Ay’ın adı Ay amma, ay başı ay sonu yok. / Kadromuz yok, maaşımız yok, mangırımız yok Kıdem yok,/ Tazminat yok, izin derdi yok.
                    Artık  kimse çıkmaz bizi, tık’larla  kandırmaya
                    Dünya yalan dünyası, gel kaçalım biz Ay’a

Sen Ay’da ilkel  güzel, parmağında yok ojen /   Bizse Ay’da yaşayan, klavyesiz  Diyojen / Ay’da ne belden aşağı vurma var, ne de geren,
                    Ay benziyor göklerde, yüzen mutlu ada’ya
                    Bilgisayarlar çöktü, gel kaçalım biz Ay’a

Ben Ay’ın Ademi’yim, sense  Ay’ın Havva’sı /  Emin ol yarayacak, sana Ay’ın havası, /  Her gün yap Ay dolması, bir de feza tatlısı
                    Yaşayalım göklerde, hep güle oynaya
                    Bloglar onların olsun, gel gidelim biz Ay’a

Blog kategorisi mi, ne ararsan içinde var /  İğneden ipliğe, taraktan mendile kadar / Mısır Çarşısında yoksa, burada var / Men dakka, men dukka, benzin fitil yay var ./ En iyi "aktar dükkanı", bizim aktar

Ah Lili-Lili’can’lar, canı canı, Cansın’larım  / Uzer’ler, Culduz’lar, Alkanlar, Pirmeteler / Balcı’lar, Rana’lar, Serhat’lar, Bayramlar, / Meisel’ler, Öğütçü’ler,Tüfekçiler, Kılıçlar’ım, / Ay Şen’ler, Işıklar, Ayda’lar, Portakal Çiçeğimiz, nazenimiz / Hayvar'lar, Selek'ler, Tuğba'cıklar, İnam'lar / Balcı'nın Fahriye Ablası / Üney'ler / Dirierler, Daha sayamadıklarım / Deyven bakay,  şimdi, ne hallerdesiyiz?

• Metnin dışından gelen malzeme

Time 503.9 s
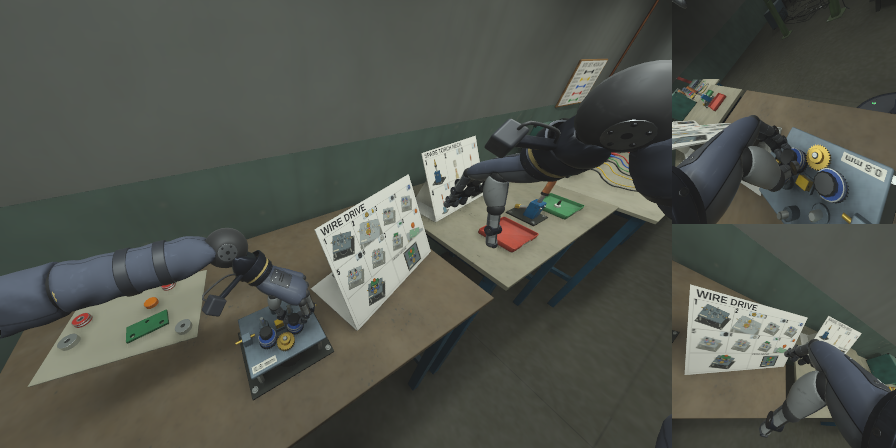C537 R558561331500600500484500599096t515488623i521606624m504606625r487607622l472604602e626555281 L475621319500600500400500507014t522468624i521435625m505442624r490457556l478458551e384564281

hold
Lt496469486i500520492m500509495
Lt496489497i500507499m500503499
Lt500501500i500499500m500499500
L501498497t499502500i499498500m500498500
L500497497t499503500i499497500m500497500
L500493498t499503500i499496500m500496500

Ey Blogcu Blogcu / Eselim biz burcu burcu / Taşlar yerinden oynasın / Bu fasulye iki buçuk lira / Hem kaynasın, hem oynasın /  Hadi var mısınız? / Eller havaya havaya /   “Çaaak” yapaciz./ Düşman çatlataciz / Dedik eller havaya, havaya. / Hadi  çaklat./ Sesi Bağdat’tan gelsin / Hey, Kandıralı, sen de çaklat /  A be sen ne güzelsin /  Ağzından öpülesin /  Hamsi gözlüm, yeşil gözlümsün /  Hamsinin gözleri gibi / Bi yanayi, bi söneyisin!

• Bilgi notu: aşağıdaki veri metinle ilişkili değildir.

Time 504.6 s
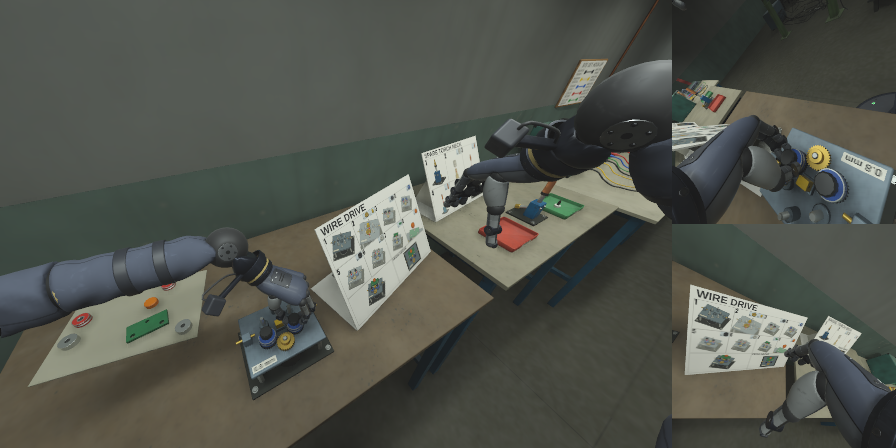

“Kadifedendir kesesi /  Tık- tık kokar nefesi /  Dudağında busesi /  O bir aşk heveslisi / Yesin onu ninesi.  / Enine nanay / Dikine nanay /  Şinanay yavrum, şinanay / Bu blog’larda  ,/ Sen sen ol, aşık olma / Geriye kalıp basılma / İleriye çıkıp asılma / Baltayı da taşa vurma / Aşık olacaksan, rol yapma / Sonracığıma / Saçını başını yolma

Kahvesi Yemen’den gelir / Köşelerden köşe beğenir / Ah ciğerimin köşesi / Ah iki gözümün, hiç birisi / Ah seni seni / Ah seni gidi / Arabası dört teker / Klavyesiz seni kim çeker / Köşesiz hayat, beterden beter /

 

Kimimiz;  blog aşkına şiirler döktürdük, kimimiz lokma, kimimiz kızamık döktük, kimimiz koca koca gözlü kurşunlar döktürdük. Kimimiz blog toplantılarında  sahnelerde döktürdük.. “Islama köfte” tarifi gibi, malzemesini çok koyduğumuzdan, toparlayamadık..


Ama, her şeyden evvel, blogculuk iyidir. Sıhhat saçar. Nefes açar. Diri tutar. Her gün kendini görürsün. Bir ayna gibidir. Birbirinizi görür, iyi ki varız, deyip kuvvetli bir “çaaak!” işi halleder..Unutma, küllük’te, gül de biter!”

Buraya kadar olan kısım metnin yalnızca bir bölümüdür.